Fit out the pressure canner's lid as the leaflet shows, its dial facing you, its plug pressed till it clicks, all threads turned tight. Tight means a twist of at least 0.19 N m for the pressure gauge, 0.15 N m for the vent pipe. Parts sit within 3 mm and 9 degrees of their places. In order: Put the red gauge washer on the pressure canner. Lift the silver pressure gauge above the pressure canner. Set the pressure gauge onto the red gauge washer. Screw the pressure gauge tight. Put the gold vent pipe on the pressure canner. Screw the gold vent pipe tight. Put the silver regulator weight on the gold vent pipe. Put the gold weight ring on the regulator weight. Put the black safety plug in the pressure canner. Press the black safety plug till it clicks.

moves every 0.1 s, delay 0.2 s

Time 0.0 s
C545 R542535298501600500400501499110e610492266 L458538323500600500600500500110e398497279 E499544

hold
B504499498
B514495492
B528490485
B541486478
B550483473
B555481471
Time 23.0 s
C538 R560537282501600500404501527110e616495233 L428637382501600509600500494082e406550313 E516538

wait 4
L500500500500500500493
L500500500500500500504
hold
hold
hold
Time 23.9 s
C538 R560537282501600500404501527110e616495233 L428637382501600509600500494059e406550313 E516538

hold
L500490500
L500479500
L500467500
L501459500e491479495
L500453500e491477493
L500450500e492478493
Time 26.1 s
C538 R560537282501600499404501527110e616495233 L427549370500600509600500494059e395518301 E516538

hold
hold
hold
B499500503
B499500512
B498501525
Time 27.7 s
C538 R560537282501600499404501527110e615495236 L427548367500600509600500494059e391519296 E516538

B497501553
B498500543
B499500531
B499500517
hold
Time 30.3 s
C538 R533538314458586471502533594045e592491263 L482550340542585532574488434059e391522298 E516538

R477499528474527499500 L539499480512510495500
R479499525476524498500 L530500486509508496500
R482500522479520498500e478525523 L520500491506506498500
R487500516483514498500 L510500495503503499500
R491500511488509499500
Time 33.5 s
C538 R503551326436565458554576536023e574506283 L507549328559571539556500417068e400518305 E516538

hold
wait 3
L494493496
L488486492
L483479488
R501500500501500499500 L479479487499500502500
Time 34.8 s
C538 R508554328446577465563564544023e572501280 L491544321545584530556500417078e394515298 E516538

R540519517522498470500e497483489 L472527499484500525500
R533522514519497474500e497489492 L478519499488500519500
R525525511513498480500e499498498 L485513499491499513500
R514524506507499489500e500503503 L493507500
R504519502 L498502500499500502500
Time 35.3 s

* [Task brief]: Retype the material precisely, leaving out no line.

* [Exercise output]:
Fit out the pressure canner's lid as the leaflet shows, its dial facing you, its plug pressed till it clicks, all threads turned tight. Tight means a twist of at least 0.19 N m for the pressure gauge, 0.15 N m for the vent pipe. Parts sit within 3 mm and 9 degrees of their places. In order: Put the red gauge washer on the pressure canner. Lift the silver pressure gauge above the pressure canner. Set the pressure gauge onto the red gauge washer. Screw the pressure gauge tight. Put the gold vent pipe on the pressure canner. Screw the gold vent pipe tight. Put the silver regulator weight on the gold vent pipe. Put the gold weight ring on the regulator weight. Put the black safety plug in the pressure canner. Press the black safety plug till it clicks.

moves every 0.1 s, delay 0.2 s

Time 0.0 s
C545 R542535298501600500400501499110e610492266 L458538323500600500600500500110e398497279 E499544

hold
B504499498
B514495492
B528490485
B541486478
B550483473
B555481471
Time 23.0 s
C538 R560537282501600500404501527110e616495233 L428637382501600509600500494082e406550313 E516538

wait 4
L500500500500500500493
L500500500500500500504
hold
hold
hold
Time 23.9 s
C538 R560537282501600500404501527110e616495233 L428637382501600509600500494059e406550313 E516538

hold
L500490500
L500479500
L500467500
L501459500e491479495
L500453500e491477493
L500450500e492478493
Time 26.1 s
C538 R560537282501600499404501527110e616495233 L427549370500600509600500494059e395518301 E516538

hold
hold
hold
B499500503
B499500512
B498501525
Time 27.7 s
C538 R560537282501600499404501527110e615495236 L427548367500600509600500494059e391519296 E516538

B497501553
B498500543
B499500531
B499500517
hold
Time 30.3 s
C538 R533538314458586471502533594045e592491263 L482550340542585532574488434059e391522298 E516538

R477499528474527499500 L539499480512510495500
R479499525476524498500 L530500486509508496500
R482500522479520498500e478525523 L520500491506506498500
R487500516483514498500 L510500495503503499500
R491500511488509499500
Time 33.5 s
C538 R503551326436565458554576536023e574506283 L507549328559571539556500417068e400518305 E516538

hold
wait 3
L494493496
L488486492
L483479488
R501500500501500499500 L479479487499500502500
Time 34.8 s
C538 R508554328446577465563564544023e572501280 L491544321545584530556500417078e394515298 E516538

R540519517522498470500e497483489 L472527499484500525500
R533522514519497474500e497489492 L478519499488500519500
R525525511513498480500e499498498 L485513499491499513500
R514524506507499489500e500503503 L493507500
R504519502 L498502500499500502500
Time 35.3 s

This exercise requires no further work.